Schwerpunkt: Haltung von Zuchttieren

Die ausführlichsten Neuerungen schreiben in § 3 TierSchHuV etliche Verbesserungen für Hündinnen mit Welpen vor. Dies ist unabhängig davon, ob sie hobby- oder gewerbsmäßig gezüchtet werden.

Diese Neuerungen regeln vor allem:

  • die Größe der Wurfkiste, abhängig von der Größe der Hündin, denn sie muss sich neuerdings darin auch ausstrecken können
  • die Kontrolle der Lufttemperatur
  • Abstandshalter an den Seiteninnenwänden der Wurfkiste
  • Rückzugsmöglichkeiten für die Hündin

Besondere Verantwortung für Welpenaufzucht

Auch die Sozialisation der Welpen soll durch Auslauf im Freien „mindestens einmal täglich für eine angemessene Dauer“ ab einem Alter von 5 Wochen gewährleistet werden. Zudem müssen Züchter dafür sorgen, dass Welpen bis zu einem Alter von 20 Wochen 4 oder mehr Stunden am Tag Umgang mit einer Betreuungsperson haben.
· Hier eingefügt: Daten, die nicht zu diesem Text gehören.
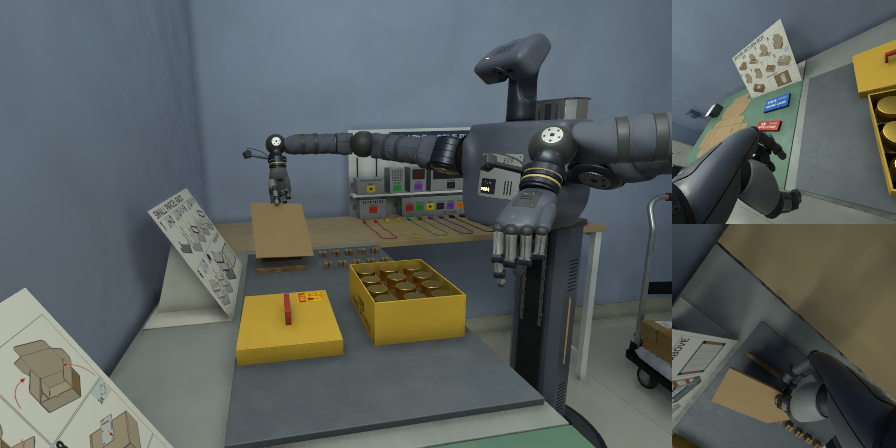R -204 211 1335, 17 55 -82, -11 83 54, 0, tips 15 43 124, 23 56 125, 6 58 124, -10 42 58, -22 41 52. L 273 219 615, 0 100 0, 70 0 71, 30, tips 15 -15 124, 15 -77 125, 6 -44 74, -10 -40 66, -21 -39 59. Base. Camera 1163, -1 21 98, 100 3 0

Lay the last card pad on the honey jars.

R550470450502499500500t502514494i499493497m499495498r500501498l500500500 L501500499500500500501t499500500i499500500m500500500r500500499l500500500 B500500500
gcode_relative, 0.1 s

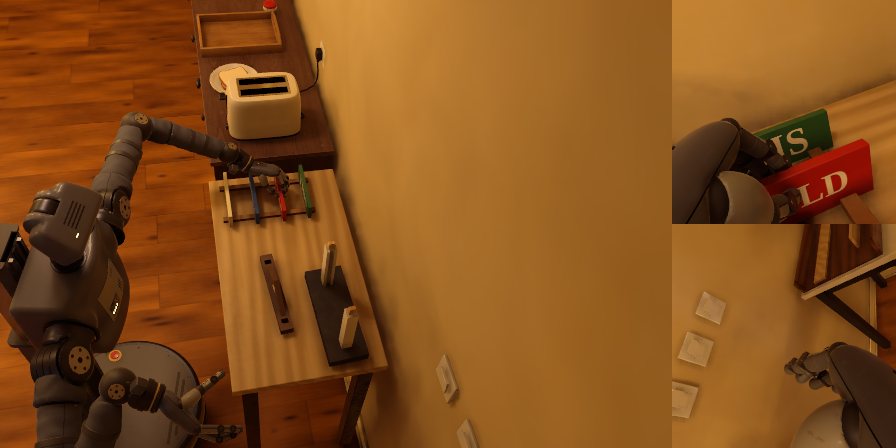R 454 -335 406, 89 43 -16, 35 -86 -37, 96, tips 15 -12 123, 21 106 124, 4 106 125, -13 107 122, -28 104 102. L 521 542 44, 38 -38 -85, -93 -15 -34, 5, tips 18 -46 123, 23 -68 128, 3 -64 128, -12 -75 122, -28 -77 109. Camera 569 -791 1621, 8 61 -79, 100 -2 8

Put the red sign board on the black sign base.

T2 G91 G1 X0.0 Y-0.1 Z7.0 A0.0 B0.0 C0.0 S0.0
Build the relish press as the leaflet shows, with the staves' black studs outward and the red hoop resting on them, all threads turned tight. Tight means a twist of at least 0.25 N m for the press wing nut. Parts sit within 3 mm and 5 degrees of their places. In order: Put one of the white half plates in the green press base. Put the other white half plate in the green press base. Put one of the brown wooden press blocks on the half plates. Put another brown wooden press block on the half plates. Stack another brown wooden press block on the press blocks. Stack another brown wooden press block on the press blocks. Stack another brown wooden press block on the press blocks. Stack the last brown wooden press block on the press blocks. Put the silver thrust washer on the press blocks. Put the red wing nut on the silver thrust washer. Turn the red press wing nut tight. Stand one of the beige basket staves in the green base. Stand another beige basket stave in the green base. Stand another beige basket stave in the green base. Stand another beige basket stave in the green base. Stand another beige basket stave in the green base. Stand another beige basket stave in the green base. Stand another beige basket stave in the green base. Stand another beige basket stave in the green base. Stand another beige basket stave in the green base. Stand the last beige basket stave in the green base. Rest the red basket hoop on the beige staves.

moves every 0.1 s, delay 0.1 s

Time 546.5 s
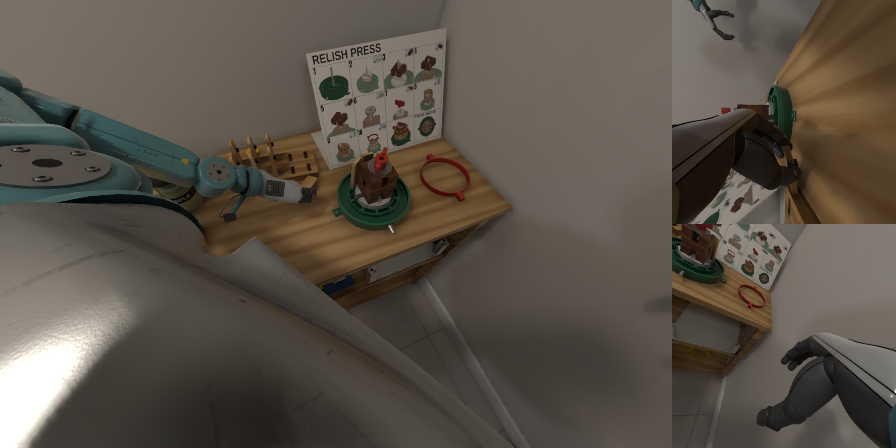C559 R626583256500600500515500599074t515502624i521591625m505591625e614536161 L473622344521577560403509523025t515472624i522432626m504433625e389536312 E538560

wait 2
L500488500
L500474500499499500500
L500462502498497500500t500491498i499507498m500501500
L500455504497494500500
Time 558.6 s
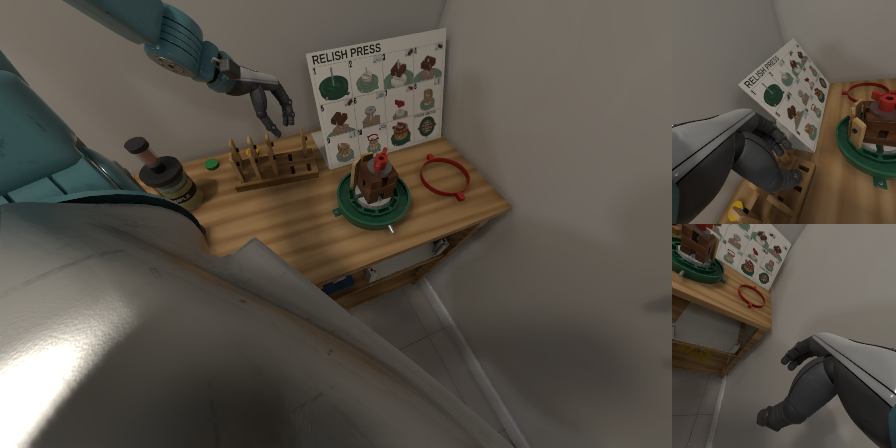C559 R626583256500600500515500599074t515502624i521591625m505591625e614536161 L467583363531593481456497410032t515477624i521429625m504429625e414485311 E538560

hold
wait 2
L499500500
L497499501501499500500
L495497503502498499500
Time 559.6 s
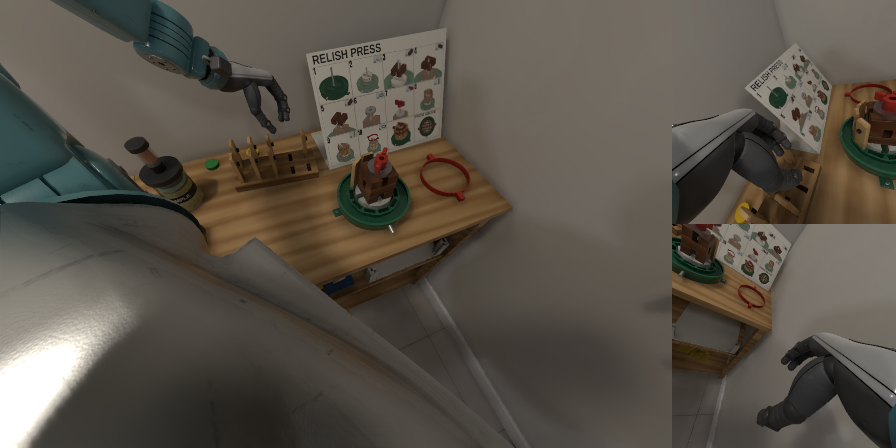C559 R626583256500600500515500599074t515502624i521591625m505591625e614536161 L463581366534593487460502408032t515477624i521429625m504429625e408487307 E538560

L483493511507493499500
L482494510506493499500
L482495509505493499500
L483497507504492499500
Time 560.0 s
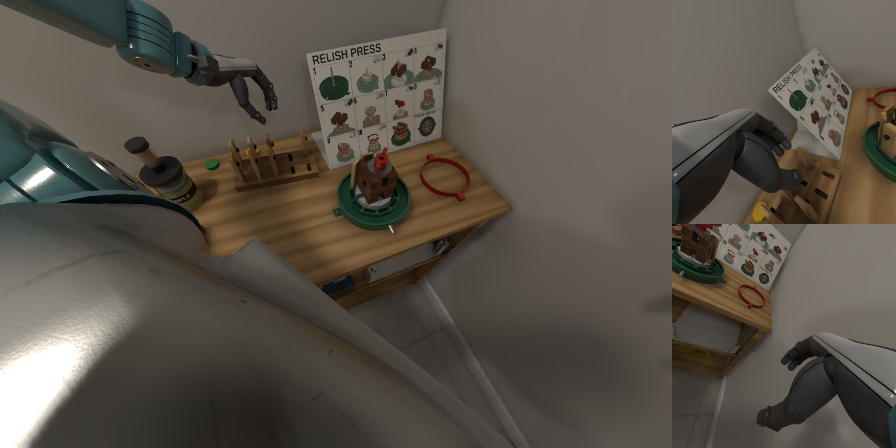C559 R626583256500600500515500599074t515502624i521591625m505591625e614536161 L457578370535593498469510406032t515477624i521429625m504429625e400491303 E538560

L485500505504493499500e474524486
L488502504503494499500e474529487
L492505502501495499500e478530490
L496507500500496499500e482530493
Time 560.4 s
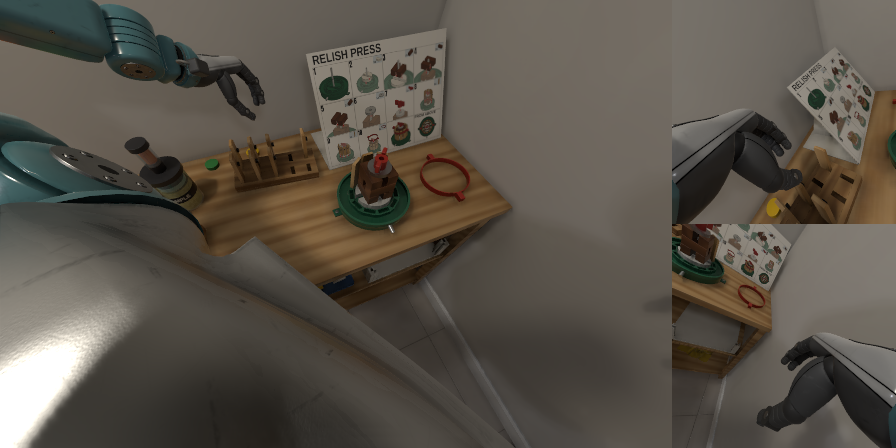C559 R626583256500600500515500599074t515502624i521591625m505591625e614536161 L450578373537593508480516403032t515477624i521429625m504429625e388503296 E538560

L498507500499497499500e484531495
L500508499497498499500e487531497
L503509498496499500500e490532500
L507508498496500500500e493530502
Dabei wird für gewerbliche Hundezüchter ein Betreuungsschlüssel festgelegt: „Eine Betreuungsperson darf bis zu 3 Hündinnen mit Welpen gleichzeitig betreuen.“ Nun stellt sich die Frage für Eure Kunden, ab wann ein (Hobby-)Züchter als gewerblich tätig gilt. In der Regel nehmen Behörden bei 3 oder mehr Zuchthündinnen bzw. 3 oder mehr Würfen pro Jahr an, dass eine gewerbliche Zucht vorliegt. Dies ist unabhängig von einer Gewinnerzielungsabsicht – die interessiert vor allem die Finanzämter.
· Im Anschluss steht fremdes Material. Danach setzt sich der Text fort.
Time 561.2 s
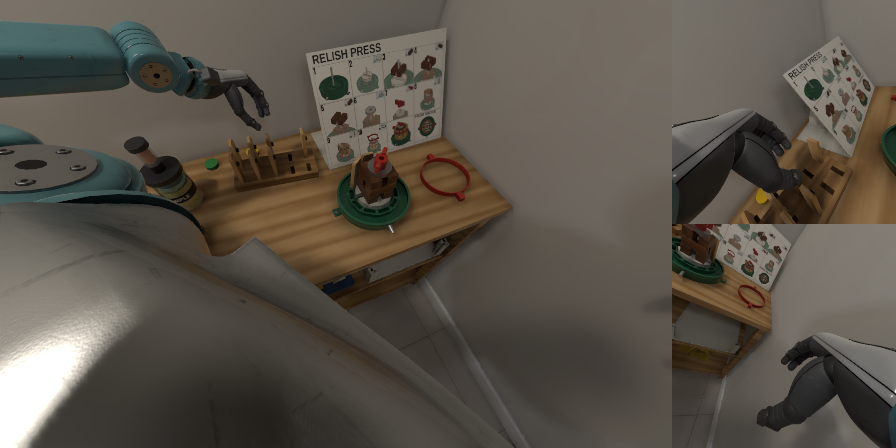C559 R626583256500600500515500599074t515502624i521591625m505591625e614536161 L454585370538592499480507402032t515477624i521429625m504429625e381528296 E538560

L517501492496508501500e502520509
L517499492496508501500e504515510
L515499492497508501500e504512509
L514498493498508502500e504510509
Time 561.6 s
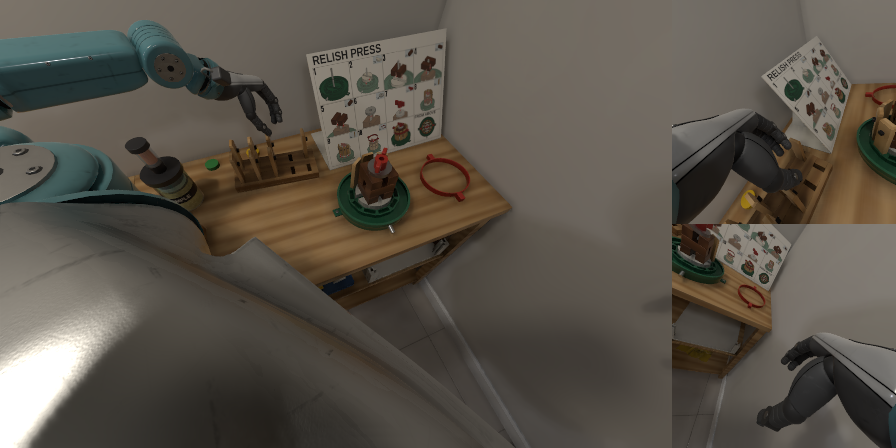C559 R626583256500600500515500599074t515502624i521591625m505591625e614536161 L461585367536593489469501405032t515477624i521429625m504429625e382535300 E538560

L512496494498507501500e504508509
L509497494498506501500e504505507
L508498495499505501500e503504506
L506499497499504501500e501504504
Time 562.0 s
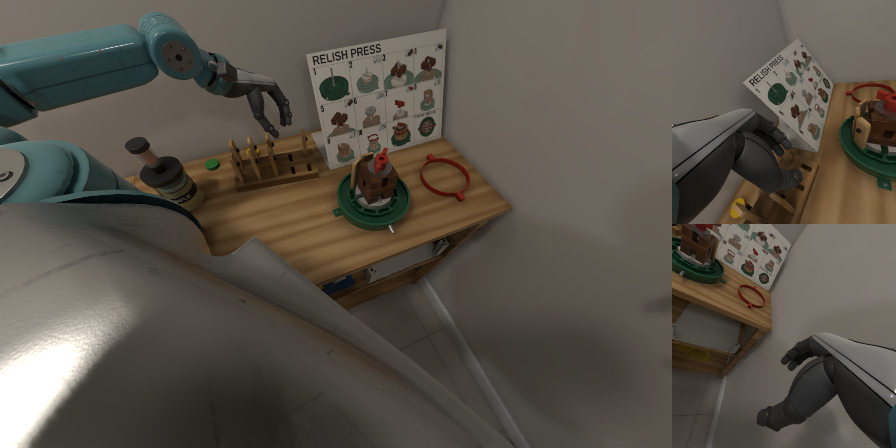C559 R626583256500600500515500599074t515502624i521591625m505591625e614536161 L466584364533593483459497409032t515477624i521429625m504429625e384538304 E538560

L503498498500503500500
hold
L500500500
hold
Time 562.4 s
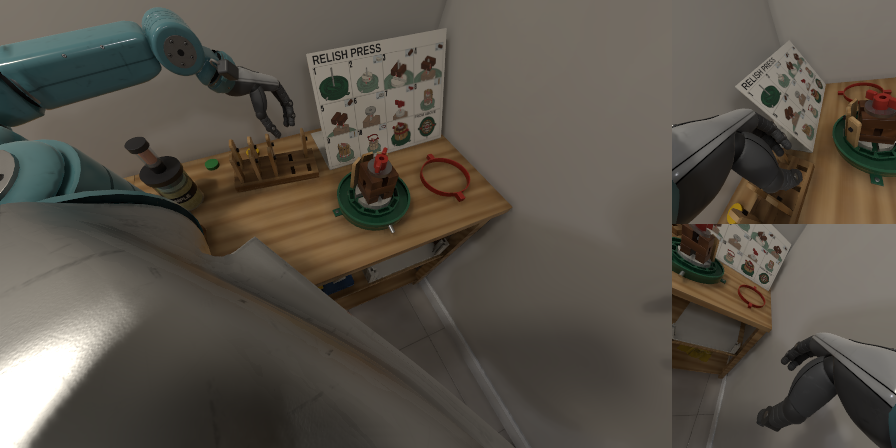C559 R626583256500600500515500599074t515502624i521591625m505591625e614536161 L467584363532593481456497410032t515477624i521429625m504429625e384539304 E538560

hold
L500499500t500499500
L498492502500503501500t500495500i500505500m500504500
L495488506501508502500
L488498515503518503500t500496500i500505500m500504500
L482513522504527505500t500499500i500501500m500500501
Es gelten weitere neue Haltungsbedingungen

Neu ist die unbedingte „Gassi-Pflicht“. Sie besagt, dass Hunden „ausreichend Auslauf im Freien außerhalb eines Zwingers zu gewähren“ ist. Hierum ranken sich einige Mythen: zum Beispiel, dass zweimal täglich 1 Stunde gefordert werden. Das Gesetz spricht aber nur von „ausreichend Auslauf“, was je nach Rasse, Alter und Gesundheitszustand des Hundes variieren kann (Abb. 5). Dabei ist dem Hund Kontakt zu Artgenossen zu ermöglichen, sofern Gesundheit und Verträglichkeit dies erlauben. Auch mit dem Halter oder einer Betreuungsperson müssen Hunde mehrmals täglich „ausreichend“ Umgang haben.
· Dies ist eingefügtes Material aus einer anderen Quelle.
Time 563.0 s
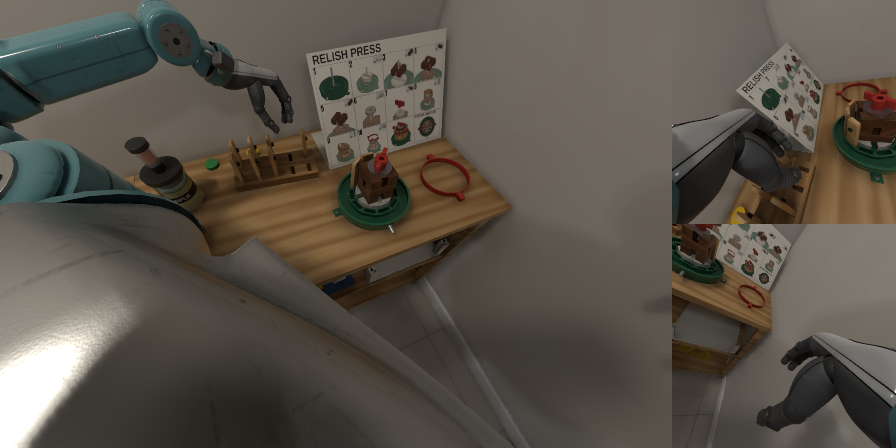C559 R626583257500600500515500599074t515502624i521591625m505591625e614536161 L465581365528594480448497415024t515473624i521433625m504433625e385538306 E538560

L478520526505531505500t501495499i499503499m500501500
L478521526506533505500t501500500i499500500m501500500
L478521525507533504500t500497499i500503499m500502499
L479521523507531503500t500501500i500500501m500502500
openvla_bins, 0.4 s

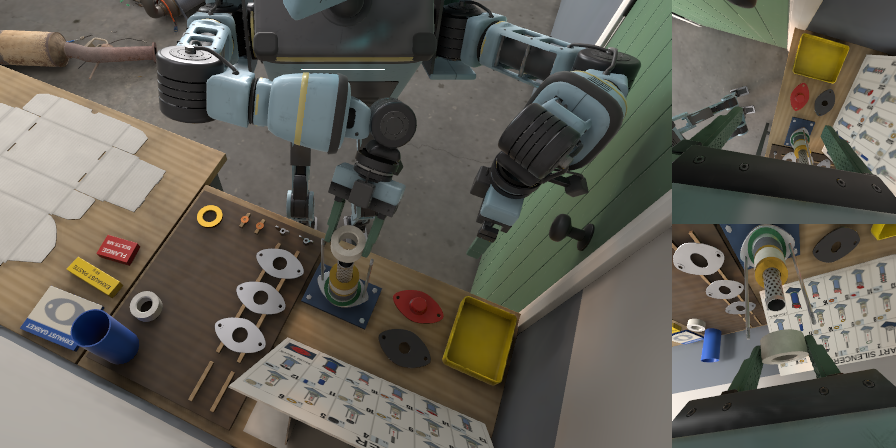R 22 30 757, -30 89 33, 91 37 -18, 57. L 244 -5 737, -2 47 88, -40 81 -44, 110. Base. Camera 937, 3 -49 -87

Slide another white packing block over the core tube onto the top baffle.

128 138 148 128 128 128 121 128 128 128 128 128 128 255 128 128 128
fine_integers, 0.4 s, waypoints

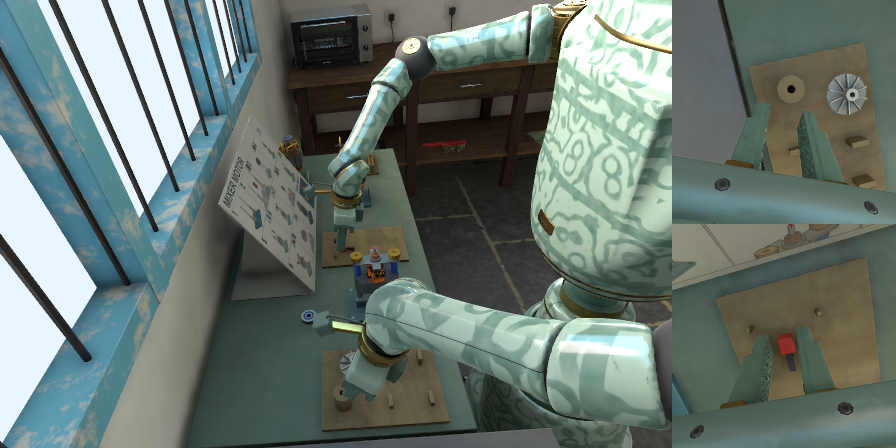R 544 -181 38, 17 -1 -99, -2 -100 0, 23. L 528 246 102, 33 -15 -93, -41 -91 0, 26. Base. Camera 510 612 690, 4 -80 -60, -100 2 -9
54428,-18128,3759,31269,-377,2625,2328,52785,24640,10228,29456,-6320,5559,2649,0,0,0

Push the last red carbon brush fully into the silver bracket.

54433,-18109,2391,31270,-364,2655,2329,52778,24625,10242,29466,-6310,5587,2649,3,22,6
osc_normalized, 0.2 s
Für Hunde, die wie Herdenschutzhunde überwiegend im Freien gehalten werden, gibt es Sonderregelungen. Da ist vor allem der Witterungsschutz wichtig.

Neu ist außerdem das absolute Verbot der Anbindehaltung. Auch für die Räume, in denen Hunde gehalten werden, gelten nun strengere Vorschriften: Dem Hund muss
der Blick ins Freie oder aus dem Raum hinaus möglich sein. In der Ausbildung und Haltung wird der Einsatz von Stachelhalsbändern und schmerzhaften Mitteln wie
Reizgeräten verboten.

Tipp:
Wendet sich ein Kunde an Euch, dem ein Verstoß gegen die TierSchHuV angelastet wird, ratet ihm, einen auf Heimtierrecht spezialisierten Anwalt zu kontaktieren.

Kurz und Knapp

Neu ist in der TierSchHuV das Ausstellungsverbot für Hunde aus Qualzucht. In der Verordnung werden aber keine Rassen namentlich aufgelistet. Teilnahmeverbote gelten auch für sonstige Hundeveranstaltungen. Neu ist u. a. auch die „Gassi-Pflicht“ sowie das Verbot der Anbindehaltung. Zudem schreibt die TierSchHuV bessere Haltungsbedingungen, besonders für Zuchthündinnen und Welpen vor. Dabei wird auf Kontakt zu Betreuern und Artgenossen geachtet. Manche Formulierungen wie z. B. „ausreichend“ erlauben Interpretationsspielraum.

Abb. 5 | Laut TierSchHuV ist Hunden täglich ausreichend Auslauf im Freien zu gewähren. Dabei sollen sie möglichst auch Kontakt zu Artgenossen haben.